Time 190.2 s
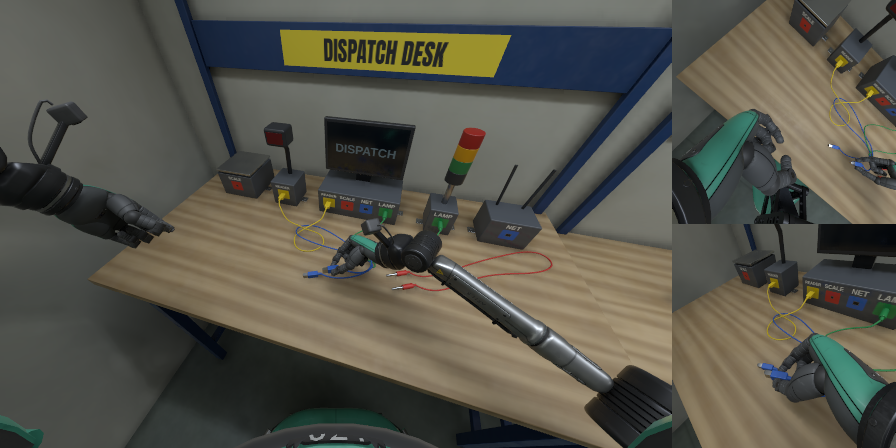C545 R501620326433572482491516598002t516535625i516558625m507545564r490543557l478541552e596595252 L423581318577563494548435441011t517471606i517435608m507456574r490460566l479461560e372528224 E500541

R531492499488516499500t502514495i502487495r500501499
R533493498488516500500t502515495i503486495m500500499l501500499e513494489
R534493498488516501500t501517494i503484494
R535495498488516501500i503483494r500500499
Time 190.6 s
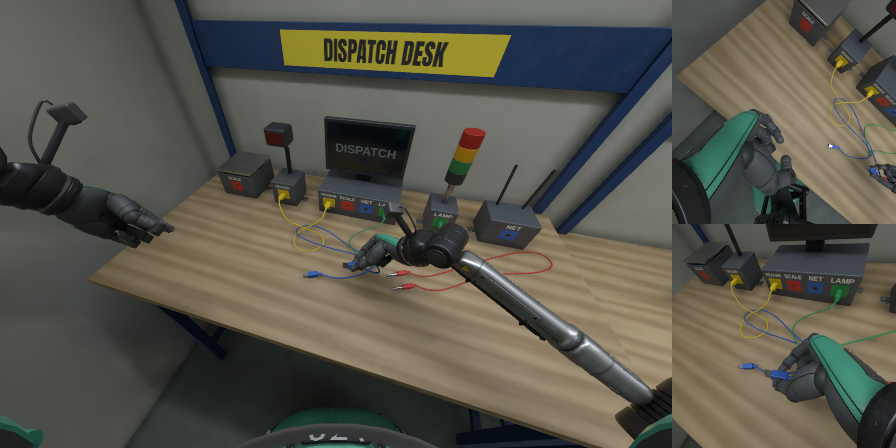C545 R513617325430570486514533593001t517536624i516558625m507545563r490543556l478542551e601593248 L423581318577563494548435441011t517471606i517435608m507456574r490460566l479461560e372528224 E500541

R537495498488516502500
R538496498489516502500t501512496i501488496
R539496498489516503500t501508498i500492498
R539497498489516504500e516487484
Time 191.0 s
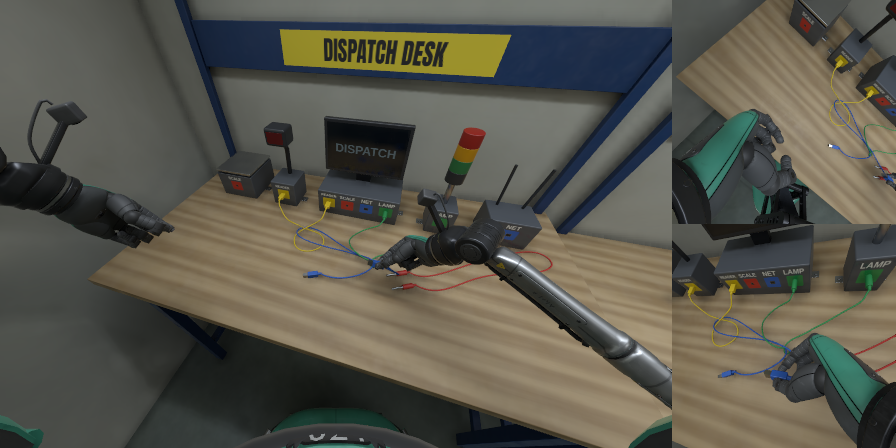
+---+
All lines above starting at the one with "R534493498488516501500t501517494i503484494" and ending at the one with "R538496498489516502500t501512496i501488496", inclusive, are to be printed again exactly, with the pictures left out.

R534493498488516501500t501517494i503484494
R535495498488516501500i503483494r500500499
Time 190.6 s
C545 R513617325430570486514533593001t517536624i516558625m507545563r490543556l478542551e601593248 L423581318577563494548435441011t517471606i517435608m507456574r490460566l479461560e372528224 E500541

R537495498488516502500
R538496498489516502500t501512496i501488496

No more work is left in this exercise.